The board of Sydney Airport announced on Thursday (15 July) that it was turning down a US$17 billion takeover bid, calling it “not in the best interests” of shareholders. The airport originally announced on 5 July that it has received a A$22.3 billion (US$17 billion) takeover offer from a group including IFM Investors acting as trustee for IFM Australian Infrastructure Fund, Conyers Trust Company (Cayman) Limited as trustee for IFM Global Infrastructure Fund, QSuper Board (formerly the Board of Trustees of the State Public Sector Superannuation Scheme) as trustee for QSuper (formerly the State Public Sector Superannuation Scheme) and Global Infrastructure Management, LLC (on behalf of its managed and advised clients and funds).

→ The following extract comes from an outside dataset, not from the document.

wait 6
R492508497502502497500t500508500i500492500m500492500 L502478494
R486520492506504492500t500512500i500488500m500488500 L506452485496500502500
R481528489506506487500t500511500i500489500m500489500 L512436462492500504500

The airport’s board said Thursday that it has “carefully considered the indicative proposal” and concluded the deal “undervalues Sydney Airport”. The leadership said the airport is “strategic and irreplaceable” and is “one of Australia’s most important infrastructure assets”. They also called the proposal “opportunistic” and that the funds making the offer were using the COVID-19 pandemic to try to buy the airport on the cheap.

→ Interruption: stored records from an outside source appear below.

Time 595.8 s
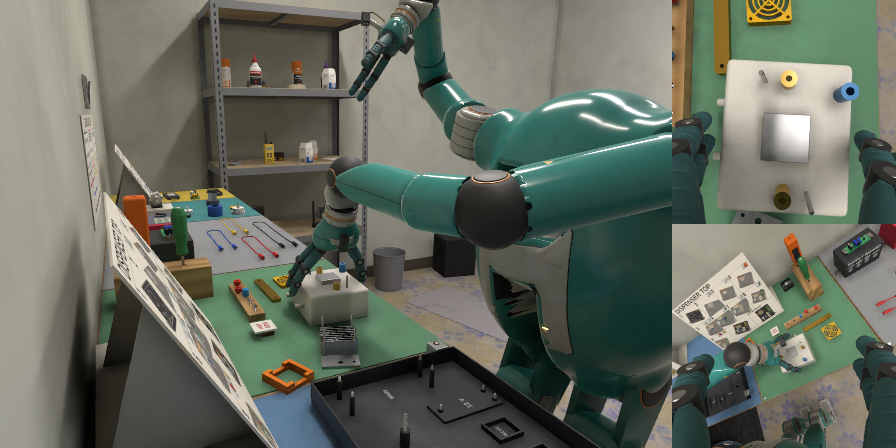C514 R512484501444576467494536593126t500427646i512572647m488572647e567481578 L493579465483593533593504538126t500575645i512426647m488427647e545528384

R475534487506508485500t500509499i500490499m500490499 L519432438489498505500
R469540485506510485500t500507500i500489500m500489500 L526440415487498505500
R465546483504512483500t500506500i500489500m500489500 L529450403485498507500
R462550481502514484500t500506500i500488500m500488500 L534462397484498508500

“Sydney Airport is strongly positioned to deliver growth as vaccination rates increase and we move into the post-pandemic recovery period,” the board said. “It has rapidly adapted to the COVID environment, strengthening its balance sheet, and tightly managing costs to maintain flexibility to respond to a range of recovery scenarios and pursue sensible growth opportunities as the recovery unfolds.”
The airport said on Thursday it recognised its share price was likely to trade below the consortium’s indicative price in the short-term but said it would only progress a change in control transaction that would “deliver and recognise appropriate long-term value”.
The Australian government has a 49 percent cap on foreign ownership of airport operators. IFM, QSuper and UniSuper are Australian investors, while Global Infrastructure Partners is from the United States.